In this study, we show that the introduction of histone modifications into newly deposited nucleosomes depends upon the location of the nucleosome within the chromosome. The majority of newly deposited nucleosomes, which are distributed throughout the entire chromosome, are comprised of new histone H3-H4 tetramers. ChIP-on-chip analysis showed that replication-dependent deposition of new nucleosomes does not always occur in an alternating manner with old nucleosomes.
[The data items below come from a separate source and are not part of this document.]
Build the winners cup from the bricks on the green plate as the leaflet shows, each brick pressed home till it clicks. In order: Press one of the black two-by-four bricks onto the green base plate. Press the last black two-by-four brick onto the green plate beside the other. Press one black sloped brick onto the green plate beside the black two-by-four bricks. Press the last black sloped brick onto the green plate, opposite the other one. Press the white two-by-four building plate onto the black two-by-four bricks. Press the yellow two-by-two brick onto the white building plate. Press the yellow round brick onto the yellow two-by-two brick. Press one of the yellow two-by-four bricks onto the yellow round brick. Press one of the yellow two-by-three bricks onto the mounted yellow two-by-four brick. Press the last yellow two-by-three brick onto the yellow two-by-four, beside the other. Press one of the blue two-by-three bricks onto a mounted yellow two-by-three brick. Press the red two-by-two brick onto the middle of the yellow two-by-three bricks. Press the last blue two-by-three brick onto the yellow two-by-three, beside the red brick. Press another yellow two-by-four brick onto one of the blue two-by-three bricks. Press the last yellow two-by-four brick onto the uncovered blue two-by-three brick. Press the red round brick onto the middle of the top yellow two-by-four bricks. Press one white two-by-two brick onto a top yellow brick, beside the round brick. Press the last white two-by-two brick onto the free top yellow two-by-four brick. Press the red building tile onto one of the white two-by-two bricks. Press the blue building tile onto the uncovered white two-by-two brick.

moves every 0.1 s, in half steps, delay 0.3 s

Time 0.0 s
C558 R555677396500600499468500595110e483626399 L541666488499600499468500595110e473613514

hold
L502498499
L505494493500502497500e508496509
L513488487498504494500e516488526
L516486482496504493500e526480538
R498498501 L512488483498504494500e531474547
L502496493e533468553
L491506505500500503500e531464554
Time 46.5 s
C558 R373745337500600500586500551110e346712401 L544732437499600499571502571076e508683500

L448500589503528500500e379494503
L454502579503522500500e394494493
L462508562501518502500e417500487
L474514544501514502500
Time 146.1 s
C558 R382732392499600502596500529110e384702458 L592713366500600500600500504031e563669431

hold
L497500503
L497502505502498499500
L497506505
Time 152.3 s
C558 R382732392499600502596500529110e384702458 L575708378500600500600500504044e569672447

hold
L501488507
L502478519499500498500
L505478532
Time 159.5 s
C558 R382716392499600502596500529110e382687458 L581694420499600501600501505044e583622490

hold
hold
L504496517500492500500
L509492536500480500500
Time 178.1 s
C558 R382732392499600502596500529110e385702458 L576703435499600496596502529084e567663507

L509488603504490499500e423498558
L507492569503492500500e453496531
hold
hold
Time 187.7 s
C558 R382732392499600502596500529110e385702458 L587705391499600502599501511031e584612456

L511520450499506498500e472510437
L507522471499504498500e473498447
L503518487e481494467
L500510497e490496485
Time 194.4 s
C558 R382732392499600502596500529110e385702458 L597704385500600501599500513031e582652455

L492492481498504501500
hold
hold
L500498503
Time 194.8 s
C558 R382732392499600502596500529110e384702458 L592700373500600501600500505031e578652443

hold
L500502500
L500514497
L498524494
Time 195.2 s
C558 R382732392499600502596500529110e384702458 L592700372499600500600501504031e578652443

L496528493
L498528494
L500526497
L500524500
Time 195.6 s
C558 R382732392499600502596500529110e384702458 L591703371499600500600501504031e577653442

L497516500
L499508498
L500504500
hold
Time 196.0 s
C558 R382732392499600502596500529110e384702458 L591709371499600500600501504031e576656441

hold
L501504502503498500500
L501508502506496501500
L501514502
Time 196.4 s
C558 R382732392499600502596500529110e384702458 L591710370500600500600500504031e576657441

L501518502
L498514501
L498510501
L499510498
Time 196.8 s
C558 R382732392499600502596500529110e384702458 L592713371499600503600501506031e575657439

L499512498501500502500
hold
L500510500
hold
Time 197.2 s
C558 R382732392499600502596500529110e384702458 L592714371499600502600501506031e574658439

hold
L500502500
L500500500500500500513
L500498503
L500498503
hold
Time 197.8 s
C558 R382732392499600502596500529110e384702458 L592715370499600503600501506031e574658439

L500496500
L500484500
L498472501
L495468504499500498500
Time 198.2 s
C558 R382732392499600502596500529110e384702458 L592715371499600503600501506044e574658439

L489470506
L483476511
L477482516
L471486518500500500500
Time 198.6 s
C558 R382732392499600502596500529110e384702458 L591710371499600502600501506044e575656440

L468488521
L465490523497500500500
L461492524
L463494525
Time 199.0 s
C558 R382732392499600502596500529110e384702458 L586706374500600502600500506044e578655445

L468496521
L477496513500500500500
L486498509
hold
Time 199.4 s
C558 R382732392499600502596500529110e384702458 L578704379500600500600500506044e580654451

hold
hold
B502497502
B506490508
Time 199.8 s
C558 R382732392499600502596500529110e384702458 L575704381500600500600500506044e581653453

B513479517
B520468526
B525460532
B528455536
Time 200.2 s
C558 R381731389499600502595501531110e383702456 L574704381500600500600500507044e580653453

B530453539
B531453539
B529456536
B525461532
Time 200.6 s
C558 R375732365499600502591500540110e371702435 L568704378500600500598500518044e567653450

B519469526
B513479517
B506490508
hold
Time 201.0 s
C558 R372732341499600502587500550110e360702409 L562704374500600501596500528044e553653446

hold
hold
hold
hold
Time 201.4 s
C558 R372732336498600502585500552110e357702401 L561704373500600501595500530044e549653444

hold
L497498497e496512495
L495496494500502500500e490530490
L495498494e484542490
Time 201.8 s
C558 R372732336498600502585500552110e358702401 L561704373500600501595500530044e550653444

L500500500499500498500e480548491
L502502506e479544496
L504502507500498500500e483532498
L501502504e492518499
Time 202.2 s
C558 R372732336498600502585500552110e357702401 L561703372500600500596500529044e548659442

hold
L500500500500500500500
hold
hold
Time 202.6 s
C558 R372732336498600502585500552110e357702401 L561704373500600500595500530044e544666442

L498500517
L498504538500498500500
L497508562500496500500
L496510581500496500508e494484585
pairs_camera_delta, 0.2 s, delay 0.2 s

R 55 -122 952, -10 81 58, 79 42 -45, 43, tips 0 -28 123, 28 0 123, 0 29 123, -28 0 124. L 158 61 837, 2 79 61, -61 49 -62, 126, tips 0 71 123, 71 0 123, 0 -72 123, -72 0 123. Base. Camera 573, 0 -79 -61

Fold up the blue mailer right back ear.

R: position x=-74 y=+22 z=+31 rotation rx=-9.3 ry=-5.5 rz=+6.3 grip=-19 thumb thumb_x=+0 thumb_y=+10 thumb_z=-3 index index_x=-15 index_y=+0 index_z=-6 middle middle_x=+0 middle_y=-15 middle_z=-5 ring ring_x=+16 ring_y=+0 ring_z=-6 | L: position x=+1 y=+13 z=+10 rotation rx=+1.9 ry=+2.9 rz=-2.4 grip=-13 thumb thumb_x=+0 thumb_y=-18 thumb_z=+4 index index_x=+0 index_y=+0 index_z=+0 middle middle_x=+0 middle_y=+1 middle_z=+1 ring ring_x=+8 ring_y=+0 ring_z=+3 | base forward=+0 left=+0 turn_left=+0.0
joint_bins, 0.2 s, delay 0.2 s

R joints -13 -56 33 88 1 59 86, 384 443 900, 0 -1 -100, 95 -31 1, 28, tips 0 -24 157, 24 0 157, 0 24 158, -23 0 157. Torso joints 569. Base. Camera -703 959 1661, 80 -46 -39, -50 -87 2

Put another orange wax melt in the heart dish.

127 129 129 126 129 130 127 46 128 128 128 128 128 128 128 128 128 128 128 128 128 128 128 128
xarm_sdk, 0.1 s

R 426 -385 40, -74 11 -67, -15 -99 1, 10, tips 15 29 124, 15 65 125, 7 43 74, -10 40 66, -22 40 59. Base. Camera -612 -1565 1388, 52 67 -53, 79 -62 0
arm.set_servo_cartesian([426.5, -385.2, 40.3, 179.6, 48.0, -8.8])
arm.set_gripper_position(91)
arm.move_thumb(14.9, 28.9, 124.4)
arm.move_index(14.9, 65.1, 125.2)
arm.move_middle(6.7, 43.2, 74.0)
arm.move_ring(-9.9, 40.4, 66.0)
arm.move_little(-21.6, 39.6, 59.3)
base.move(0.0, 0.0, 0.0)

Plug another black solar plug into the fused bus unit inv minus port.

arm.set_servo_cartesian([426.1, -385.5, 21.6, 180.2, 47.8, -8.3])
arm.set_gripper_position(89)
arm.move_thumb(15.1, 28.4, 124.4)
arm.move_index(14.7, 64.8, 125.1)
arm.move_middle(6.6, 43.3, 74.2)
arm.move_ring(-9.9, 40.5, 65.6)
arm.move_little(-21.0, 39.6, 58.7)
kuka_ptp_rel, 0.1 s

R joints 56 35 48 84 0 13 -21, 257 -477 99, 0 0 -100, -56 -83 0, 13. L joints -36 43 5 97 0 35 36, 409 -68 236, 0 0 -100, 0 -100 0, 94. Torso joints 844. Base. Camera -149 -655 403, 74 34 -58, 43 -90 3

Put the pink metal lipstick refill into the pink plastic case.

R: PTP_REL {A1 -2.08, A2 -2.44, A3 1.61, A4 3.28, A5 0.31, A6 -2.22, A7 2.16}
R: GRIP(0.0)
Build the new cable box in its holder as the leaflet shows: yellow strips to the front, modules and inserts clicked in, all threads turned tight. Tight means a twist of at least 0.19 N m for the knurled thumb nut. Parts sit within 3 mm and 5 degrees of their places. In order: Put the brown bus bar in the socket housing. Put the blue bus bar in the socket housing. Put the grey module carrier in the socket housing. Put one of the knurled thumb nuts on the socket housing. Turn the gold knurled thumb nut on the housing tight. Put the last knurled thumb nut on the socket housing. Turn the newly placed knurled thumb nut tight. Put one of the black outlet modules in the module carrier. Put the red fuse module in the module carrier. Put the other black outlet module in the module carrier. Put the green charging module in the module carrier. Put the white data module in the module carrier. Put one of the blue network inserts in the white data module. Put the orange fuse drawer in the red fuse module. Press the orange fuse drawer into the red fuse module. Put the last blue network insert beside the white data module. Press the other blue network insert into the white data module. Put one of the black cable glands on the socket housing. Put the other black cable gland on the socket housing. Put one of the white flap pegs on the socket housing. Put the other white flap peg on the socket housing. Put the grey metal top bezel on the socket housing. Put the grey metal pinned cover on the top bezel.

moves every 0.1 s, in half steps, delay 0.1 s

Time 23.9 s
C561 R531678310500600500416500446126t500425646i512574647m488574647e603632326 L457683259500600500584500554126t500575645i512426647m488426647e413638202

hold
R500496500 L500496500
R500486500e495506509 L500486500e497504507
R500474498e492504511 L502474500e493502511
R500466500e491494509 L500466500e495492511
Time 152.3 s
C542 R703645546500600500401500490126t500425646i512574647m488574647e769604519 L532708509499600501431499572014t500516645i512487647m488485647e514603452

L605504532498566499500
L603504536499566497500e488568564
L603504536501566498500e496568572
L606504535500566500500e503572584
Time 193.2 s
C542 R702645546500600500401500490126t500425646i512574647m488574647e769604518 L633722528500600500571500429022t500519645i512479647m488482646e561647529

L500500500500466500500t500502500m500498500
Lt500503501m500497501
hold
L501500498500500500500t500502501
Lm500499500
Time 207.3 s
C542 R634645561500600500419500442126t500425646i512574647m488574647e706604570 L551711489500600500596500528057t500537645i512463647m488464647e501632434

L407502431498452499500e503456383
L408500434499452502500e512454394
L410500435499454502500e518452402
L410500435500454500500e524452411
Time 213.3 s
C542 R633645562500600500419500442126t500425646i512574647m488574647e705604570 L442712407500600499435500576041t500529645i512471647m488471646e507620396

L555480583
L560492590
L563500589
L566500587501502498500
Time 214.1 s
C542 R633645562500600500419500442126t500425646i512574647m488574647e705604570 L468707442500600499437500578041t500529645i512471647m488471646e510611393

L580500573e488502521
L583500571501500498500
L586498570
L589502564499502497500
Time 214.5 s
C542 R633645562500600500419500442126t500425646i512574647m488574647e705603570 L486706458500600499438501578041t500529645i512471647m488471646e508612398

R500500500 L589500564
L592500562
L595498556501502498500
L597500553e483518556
Interestingly, the dimethylation of histone H3-K4 was introduced into these newly deposited nucleosomes, even though the neighboring preexisting nucleosomes harbored a mutation in histone H3 at the K4 site. Furthermore, if the Sir3 was depleted using the anchor-away technique during DNA replication, histone H3-K4 methylation occurred on newly deposited nucleosomes in heterochromatin near the telomere. Thus, a conservative distribution model better explains the inheritance of histone modifications because the location of histones within euchromatin or heterochromatin seems to determine the mechanism by which histone modifications arise.